Outra maneira de demonstrar e de justificar a pesquisa biográfica no presente trabalho

é o fato de os currículos escolares não estarem adequados à realidade de determinadas regiões

do Brasil. O currículo amazônico deve ter suas peculiaridades, uma vez que essa localidade

requer uma educação voltada às suas especificidades, enquanto Região Norte e enquanto

Amazônia brasileira. Arroyo (2015) nos mostra que são os movimentos sociais que garantem

isso e aponta “para a construção de outros currículos, na medida em que defendem ocupar o

latifúndio do saber, as escolas, as universidades, os currículos para plantar e afirmar outros

conhecimentos. Para afirmarem-se produtores de outras culturas e valores” (p. 67).

Costa & Oliveira (2017) defende um currículo voltado para a região e para suas

peculiaridades: sua fala, alimentação, danças e expressões artísticas.

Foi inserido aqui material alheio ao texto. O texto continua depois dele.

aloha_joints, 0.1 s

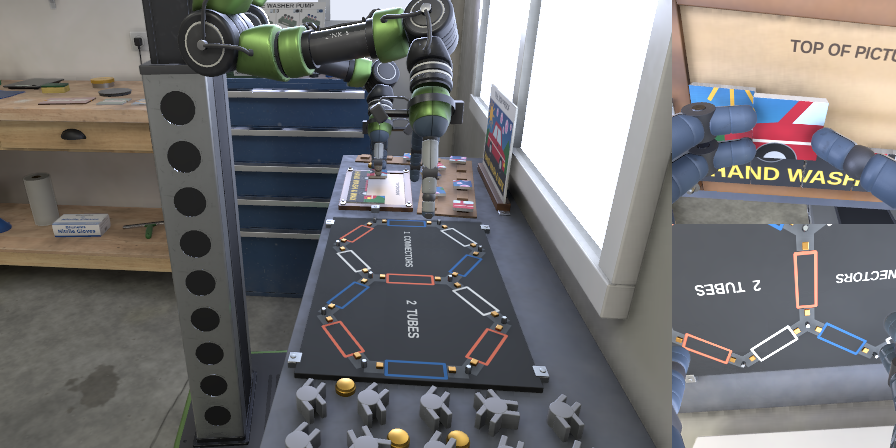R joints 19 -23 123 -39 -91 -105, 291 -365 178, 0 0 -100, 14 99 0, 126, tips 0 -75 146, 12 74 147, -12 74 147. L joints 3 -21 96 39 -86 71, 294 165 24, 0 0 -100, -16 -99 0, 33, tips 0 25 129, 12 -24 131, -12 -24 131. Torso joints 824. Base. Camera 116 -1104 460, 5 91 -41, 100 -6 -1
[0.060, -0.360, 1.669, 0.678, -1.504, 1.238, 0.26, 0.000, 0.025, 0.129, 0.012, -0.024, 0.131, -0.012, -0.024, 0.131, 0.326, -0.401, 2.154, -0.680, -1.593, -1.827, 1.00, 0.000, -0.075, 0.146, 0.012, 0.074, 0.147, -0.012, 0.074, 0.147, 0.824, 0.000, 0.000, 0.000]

A ênfase dada à questão cultural nesse processo educacional é muito importante,

porque a partir dele o educando estará percebendo que faz parte de um processo

social, histórico, cultural. Evidenciar ainda mais o enredo cultural no ensino das

escolas públicas seria uma alternativa para estreitar a relação do educando com o

aprendizado, ou seja, além dos temas gerais como etnia, religião, movimento artístico

etc., tentar situar estes universos diversificados em um contexto regional. Desse modo

estaria dando mais fundamentos ao objeto de estudo, no caso a cultura situada em uma

dada realidade, em um determinado contexto (p.143).

Um currículo nacional que ignora ou cala as diferenças que coexistem em um país com

as dimensões territoriais e culturais que tem o Brasil não abrange as peculiaridades que

compõem as realidades amazônicas ― por exemplo, sua sabedoria cultural e sua realidade

territorial. Logo, é imperioso reconhecer e oferecer políticas voltadas para a realidade e a

vivência dos estudantes amazônicos dos campos, dos centros urbanos, das pequenas cidades,

das periferias, das comunidades ribeirinhas, dos quilombos e dos territórios indígenas; o

currículo não pode estar ligado, somente, a um documento formal, isto é, uma legislação

pautada para os ditos centros econômicos do Brasil.